A shutdown might not be bad for mortgage rates at least in the short term because it would deliver a blow to the economy. But at what cost?
Mortgage Rate Trends: Past 90 Days
Purchase Rates
Loan Type | Rate | APR | Daily Change | Monthly Change |
---|---|---|---|---|
30-Year Fixed | 6.96% | 7% | -0.09% | +0.03% |
15-Year Fixed | 6.04% | 6.11% | -0.01% | +0.04% |
30-Year Fixed FHA | 6.2% | 7.03% | -0.11% | -0.01% |
30-Year Fixed VA | 6.26% | 6.42% | -0.08% | -0.01% |
30-Year Fixed USDA | 6.12% | 6.26% | -0.13% | -0.12% |
30-Year Fixed Jumbo | 7.38% | 7.41% | -0.04% | +-0% |
5/6 Year ARM | 6.83% | 6.86% | -0.02% | +0.15% |
Refinance Rates
Loan Type | Rate | APR | Daily Change | Monthly Change |
---|---|---|---|---|
30-Year Fixed | 7.02% | 7.05% | -0.12% | +0.09% |
15-Year Fixed | 6.03% | 6.1% | -0.01% | +0.19% |
30-Year Fixed FHA | 6.18% | 7.02% | -0.11% | -0.01% |
30-Year Fixed VA | 6.26% | 6.41% | -0.08% | -0.03% |
5/6 Year ARM | 6.84% | 6.88% | -0.04% | +0.1% |
Coming up
Mortgage rates today
So, this morning's question is whether or not markets will pay attention to today's economic data, the more important of which is November's personal consumption expenditures (PCE) price index. There are too many variables for us even to venture an opinion.

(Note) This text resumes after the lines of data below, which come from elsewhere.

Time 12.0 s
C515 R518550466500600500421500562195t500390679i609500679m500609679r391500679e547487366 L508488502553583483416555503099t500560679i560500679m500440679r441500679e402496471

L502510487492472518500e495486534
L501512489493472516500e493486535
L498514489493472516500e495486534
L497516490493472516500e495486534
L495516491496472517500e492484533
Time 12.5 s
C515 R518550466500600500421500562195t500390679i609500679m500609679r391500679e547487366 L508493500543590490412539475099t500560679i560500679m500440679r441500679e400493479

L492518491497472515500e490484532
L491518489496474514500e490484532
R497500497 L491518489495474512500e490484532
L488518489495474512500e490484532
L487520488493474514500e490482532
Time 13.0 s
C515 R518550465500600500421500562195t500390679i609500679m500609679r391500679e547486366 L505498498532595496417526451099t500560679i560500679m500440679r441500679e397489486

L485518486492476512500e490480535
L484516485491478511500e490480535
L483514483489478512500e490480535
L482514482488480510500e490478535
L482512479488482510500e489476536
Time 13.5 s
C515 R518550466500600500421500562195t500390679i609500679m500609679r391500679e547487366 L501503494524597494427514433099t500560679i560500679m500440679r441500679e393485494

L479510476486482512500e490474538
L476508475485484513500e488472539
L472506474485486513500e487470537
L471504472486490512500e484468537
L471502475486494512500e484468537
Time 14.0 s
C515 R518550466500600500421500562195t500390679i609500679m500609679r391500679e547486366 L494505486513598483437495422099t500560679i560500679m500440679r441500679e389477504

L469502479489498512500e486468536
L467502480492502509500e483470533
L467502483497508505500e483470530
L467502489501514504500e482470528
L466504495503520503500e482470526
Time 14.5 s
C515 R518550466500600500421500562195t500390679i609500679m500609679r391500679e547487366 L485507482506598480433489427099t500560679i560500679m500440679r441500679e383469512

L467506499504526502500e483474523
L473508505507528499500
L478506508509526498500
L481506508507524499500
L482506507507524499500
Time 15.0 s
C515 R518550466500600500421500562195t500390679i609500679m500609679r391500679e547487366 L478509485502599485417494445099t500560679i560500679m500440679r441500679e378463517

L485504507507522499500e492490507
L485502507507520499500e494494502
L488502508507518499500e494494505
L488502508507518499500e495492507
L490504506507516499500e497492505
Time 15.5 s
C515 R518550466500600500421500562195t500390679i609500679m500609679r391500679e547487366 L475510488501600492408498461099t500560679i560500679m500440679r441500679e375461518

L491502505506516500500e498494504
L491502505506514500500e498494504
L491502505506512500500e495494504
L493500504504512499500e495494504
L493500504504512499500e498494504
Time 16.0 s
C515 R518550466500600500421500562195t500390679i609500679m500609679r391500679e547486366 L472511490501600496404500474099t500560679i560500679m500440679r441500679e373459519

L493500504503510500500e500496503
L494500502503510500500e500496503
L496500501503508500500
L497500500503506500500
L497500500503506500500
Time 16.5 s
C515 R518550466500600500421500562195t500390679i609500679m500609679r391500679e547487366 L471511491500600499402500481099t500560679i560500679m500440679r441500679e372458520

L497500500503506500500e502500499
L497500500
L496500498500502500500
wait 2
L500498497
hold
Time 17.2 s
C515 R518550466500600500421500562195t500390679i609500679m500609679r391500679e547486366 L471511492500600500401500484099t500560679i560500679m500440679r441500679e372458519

These price indexes come with four main components. Two cover the reporting month (November) and the other two are year-over-year figures (Dec. 1, 2023 - Nov. 30, 2024).
Each of these periods comes in two flavors. The first is the straight index, which measures all prices in the survey. And the second is the "core" index, which is the straight index after food and energy prices have been stripped out. Economists argue that those two categories are "noisy" (volatile) and excluding them reveals the underlying trend.
Here's what markets are expecting for those four components:
→ November PCE index — 0.2%, unchanged since October
→ YOY PCE index — 2.5%, up from October's 2.3%
→ November core PCE index — 0.2%, down from October's 0.3%
→ YOY core PCE index — 2.9%, up from October's 2.8%
We'd like to see as many lower-than-expected figures as possible to stand a decent chance of mortgage rates falling.
This morning's other report is the final reading of consumer sentiment in December. It's expected to come in at 74.0, unchanged from the last reading. Again, a figure below 74 might help mortgage rates to fall — assuming investors are paying any attention.
Next week
The holiday week has few reports that typically move mortgage rates. And none that usually moves them far.